- Interactive map of Kommandodrif Dam
- Official name: Kommandodrif Dam
- Country: South Africa
- Location: Near Cradock, Eastern Cape
- Coordinates: 32°7′1″S 26°3′9″E﻿ / ﻿32.11694°S 26.05250°E
- Purpose: Irrigation
- Opening date: 1956
- Owner: Department of Water Affairs

Dam and spillways
- Type of dam: earth-fill/rock-fill
- Impounds: Tarka River
- Height: 38 m
- Length: 518 m

Reservoir
- Creates: Kommandodrif Dam Reservoir
- Total capacity: 58 900 000 m^{3}
- Catchment area: 6 331 km^{2}
- Surface area: 879 ha

= Kommandodrif Dam =

Kommandodrif Dam is an earth-fill/rockfill type dam located on the Tarka River, near Cradock, Eastern Cape, South Africa.

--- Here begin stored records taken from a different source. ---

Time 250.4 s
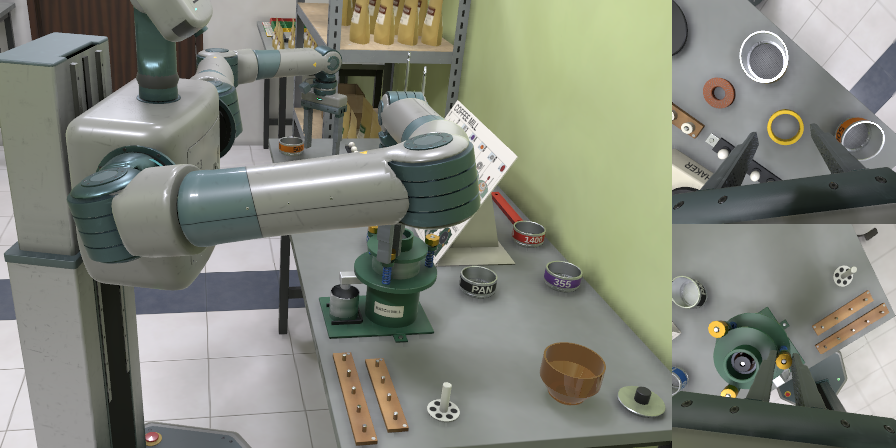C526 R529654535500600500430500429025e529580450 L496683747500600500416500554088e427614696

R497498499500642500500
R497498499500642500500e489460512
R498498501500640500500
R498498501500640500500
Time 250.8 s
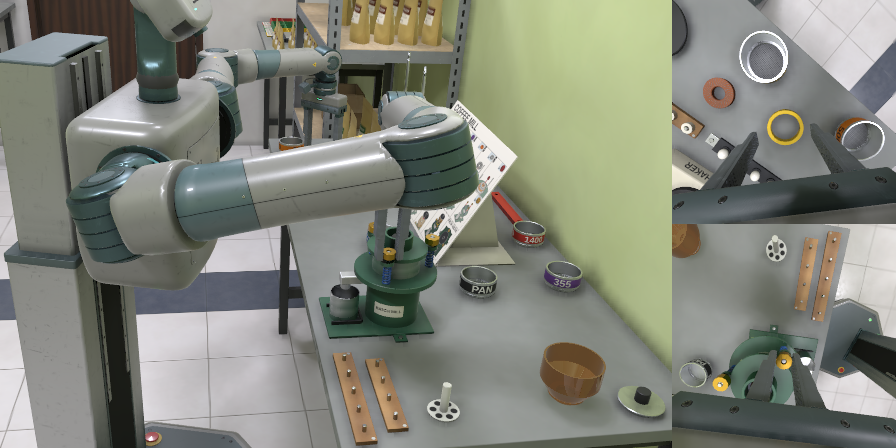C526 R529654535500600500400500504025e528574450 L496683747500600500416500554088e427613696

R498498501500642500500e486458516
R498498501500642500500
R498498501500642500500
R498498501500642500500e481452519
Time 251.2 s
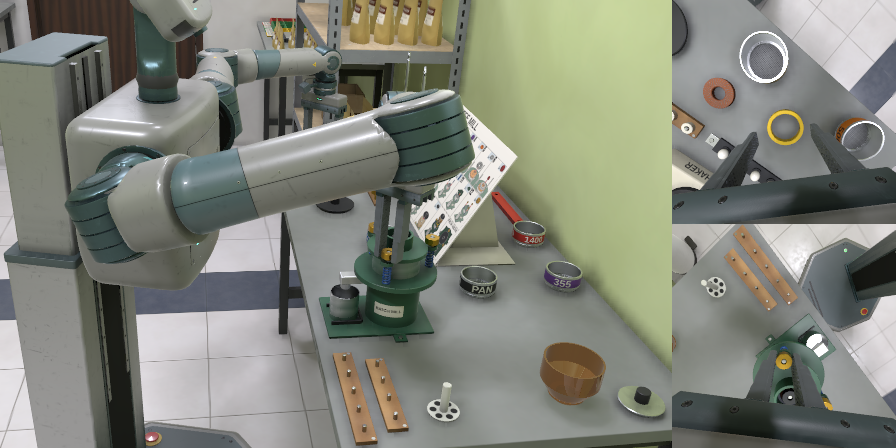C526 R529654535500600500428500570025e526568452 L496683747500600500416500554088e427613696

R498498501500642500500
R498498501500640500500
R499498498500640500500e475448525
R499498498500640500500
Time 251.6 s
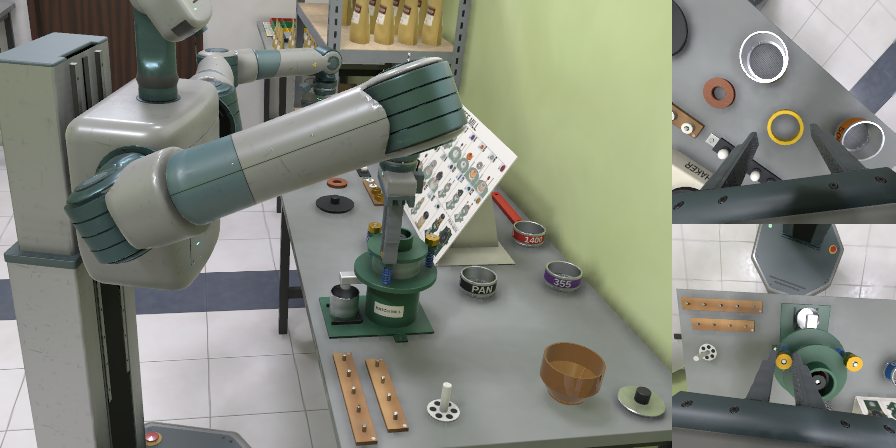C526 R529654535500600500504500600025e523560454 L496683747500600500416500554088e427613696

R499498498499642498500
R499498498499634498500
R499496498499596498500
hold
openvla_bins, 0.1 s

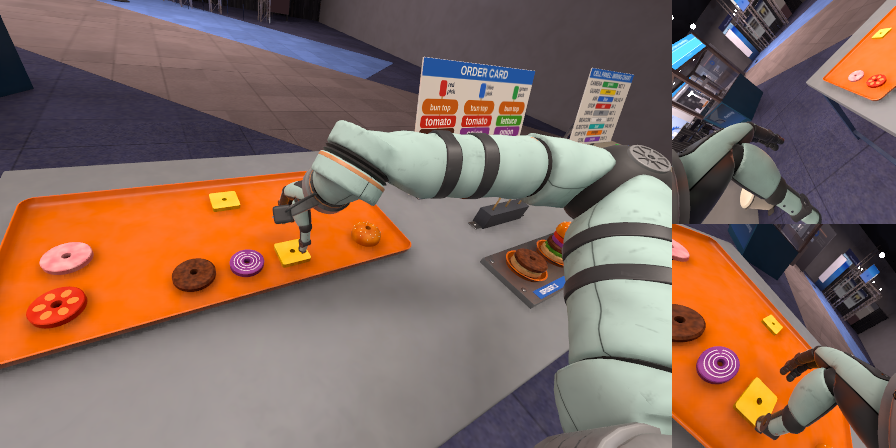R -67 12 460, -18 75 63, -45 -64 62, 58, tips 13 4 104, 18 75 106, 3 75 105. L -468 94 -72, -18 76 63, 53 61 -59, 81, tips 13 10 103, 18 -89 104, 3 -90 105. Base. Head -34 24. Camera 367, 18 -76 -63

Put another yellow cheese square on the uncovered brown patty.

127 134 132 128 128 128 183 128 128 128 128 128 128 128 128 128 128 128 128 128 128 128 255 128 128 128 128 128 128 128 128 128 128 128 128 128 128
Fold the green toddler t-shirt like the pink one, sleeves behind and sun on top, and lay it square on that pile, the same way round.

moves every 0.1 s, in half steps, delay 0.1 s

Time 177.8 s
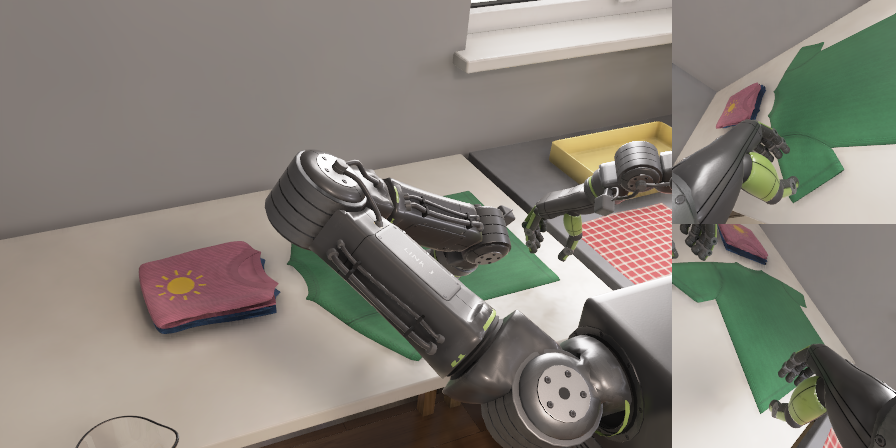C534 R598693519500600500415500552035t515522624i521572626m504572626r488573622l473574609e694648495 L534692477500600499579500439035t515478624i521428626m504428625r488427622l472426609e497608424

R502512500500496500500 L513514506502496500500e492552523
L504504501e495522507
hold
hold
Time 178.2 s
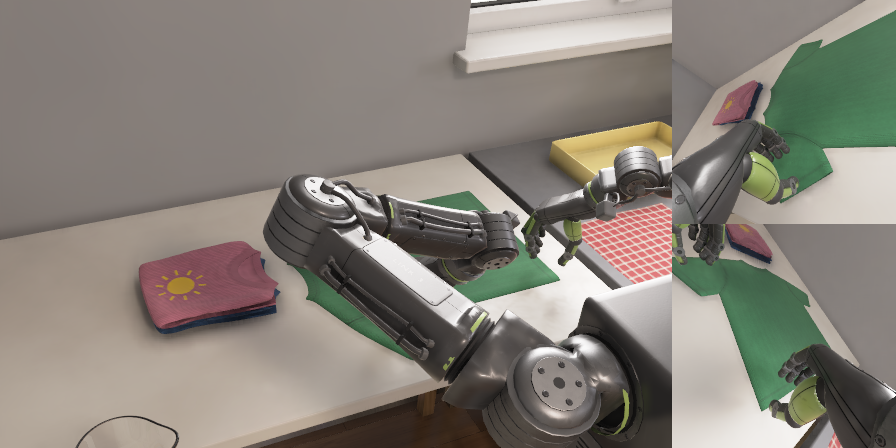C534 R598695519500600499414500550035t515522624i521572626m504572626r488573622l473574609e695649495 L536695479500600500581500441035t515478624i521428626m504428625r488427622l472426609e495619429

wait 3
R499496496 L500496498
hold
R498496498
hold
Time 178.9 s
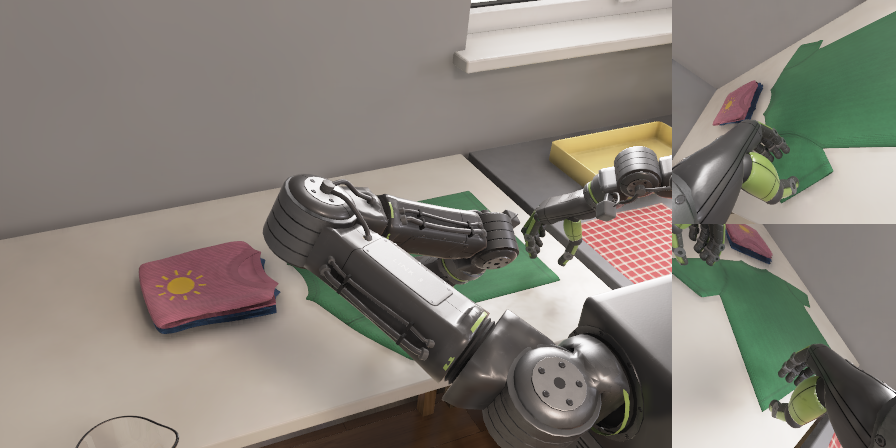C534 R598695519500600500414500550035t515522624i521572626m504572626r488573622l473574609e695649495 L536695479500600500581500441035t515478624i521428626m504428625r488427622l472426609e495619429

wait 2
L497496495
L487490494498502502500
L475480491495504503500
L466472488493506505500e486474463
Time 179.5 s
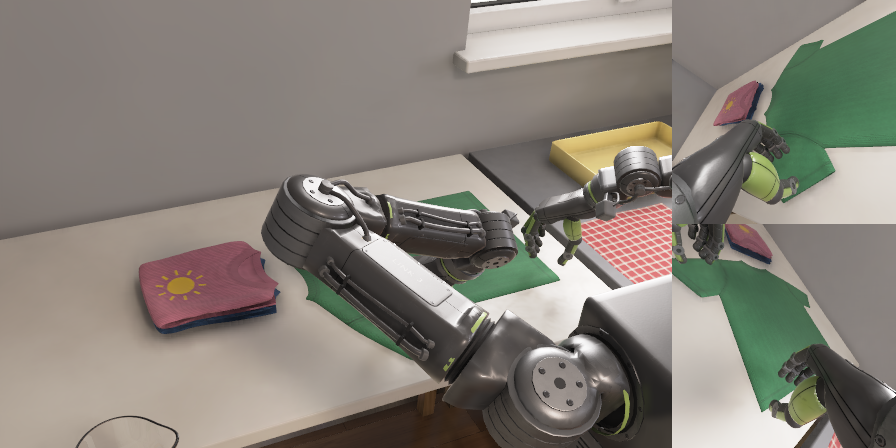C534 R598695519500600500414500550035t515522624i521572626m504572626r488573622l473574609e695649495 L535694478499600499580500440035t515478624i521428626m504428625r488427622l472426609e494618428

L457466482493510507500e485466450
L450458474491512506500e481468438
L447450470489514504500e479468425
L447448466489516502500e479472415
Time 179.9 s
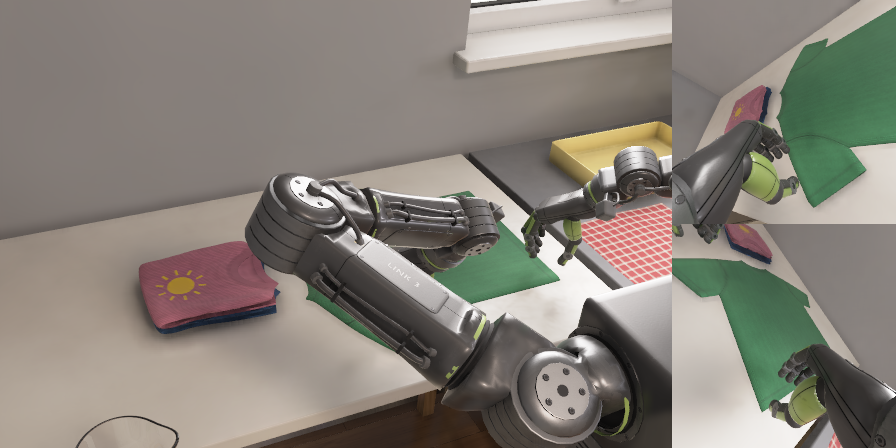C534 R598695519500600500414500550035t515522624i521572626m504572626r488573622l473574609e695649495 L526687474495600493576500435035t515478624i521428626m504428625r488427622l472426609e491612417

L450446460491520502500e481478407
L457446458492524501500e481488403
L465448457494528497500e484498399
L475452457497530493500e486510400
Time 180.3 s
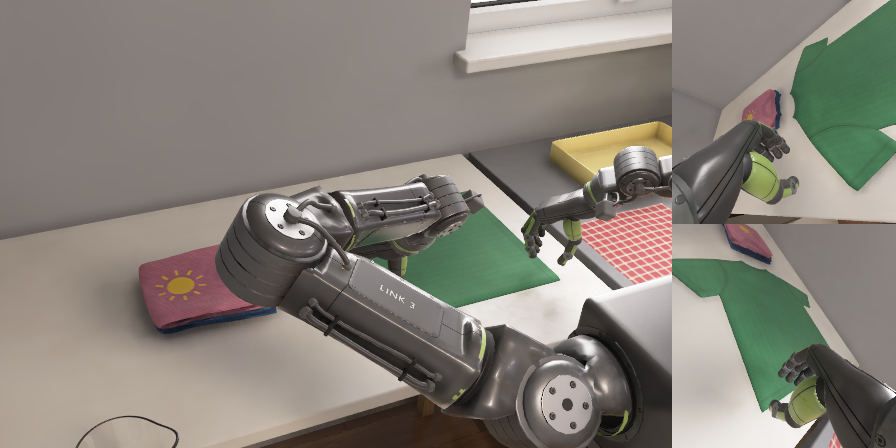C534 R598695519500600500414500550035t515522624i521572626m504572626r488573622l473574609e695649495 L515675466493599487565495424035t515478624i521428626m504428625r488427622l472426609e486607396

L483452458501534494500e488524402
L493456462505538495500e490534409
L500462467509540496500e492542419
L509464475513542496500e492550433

The dam has a capacity of 58900000 m3, the wall is 38 m high. The dam is included in the Commando Drift Nature Reserve and its main purpose is to serve for irrigation use. The hazard potential of the dam has been ranked high (3).

==History==
The dam was completed in 1957 and the irrigation canal in 1958.